# LangChain

The **LangChain** integration with the [**Oxylabs Web Scraper API**](https://oxylabs.io/products/scraper-api/web) enables you to collect and process web data through an LLM (Large Language Model) in the same workflow.

## Overview

**LangChain** is a framework for building apps that use LLMs alongside tools, APIs, and web data. It supports both Python and JavaScript.
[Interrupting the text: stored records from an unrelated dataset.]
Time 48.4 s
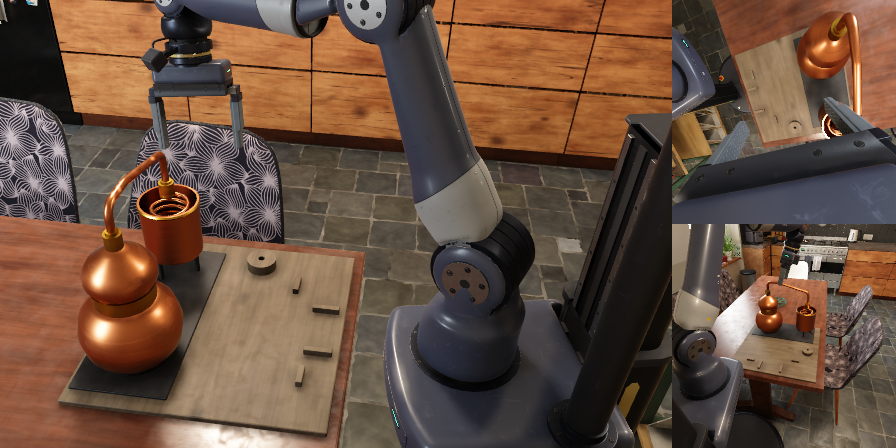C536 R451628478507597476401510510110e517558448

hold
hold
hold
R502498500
Use it with [**Oxylabs Web Scraper API** ](http://developers.oxylabs.io/scraper-apis/web-scraper-api?_gl=1*1ljhay3*_gcl_aw*R0NMLjE3NDYxODM0ODcuQ2owS0NRancydEhBQmhDaUFSSXNBTlp6RFdvSXlSNVg3blQtd0ZEakxHOUlvdUhyQmtoRTRCeUNwc054dFJVMmh0Z3dZTTR3Nm90SjVKOGFBbHhhRUFMd193Y0I.*_gcl_au*MjU4NDEzMTkwLjE3NDExNzU2MzI.)to:

* Scrape structured data without handling CAPTCHAs, IP blocks, or JS rendering
* Process results with an LLM in the same pipeline
* Build end-to-end workflows from extraction to AI-powered output

## Getting started

**Create your API user credentials**: sign up for a free trial or purchase the product in the [**Oxylabs dashboard**](https://dashboard.oxylabs.io/en/registration) to create your API user credentials (`USERNAME` and `PASSWORD`).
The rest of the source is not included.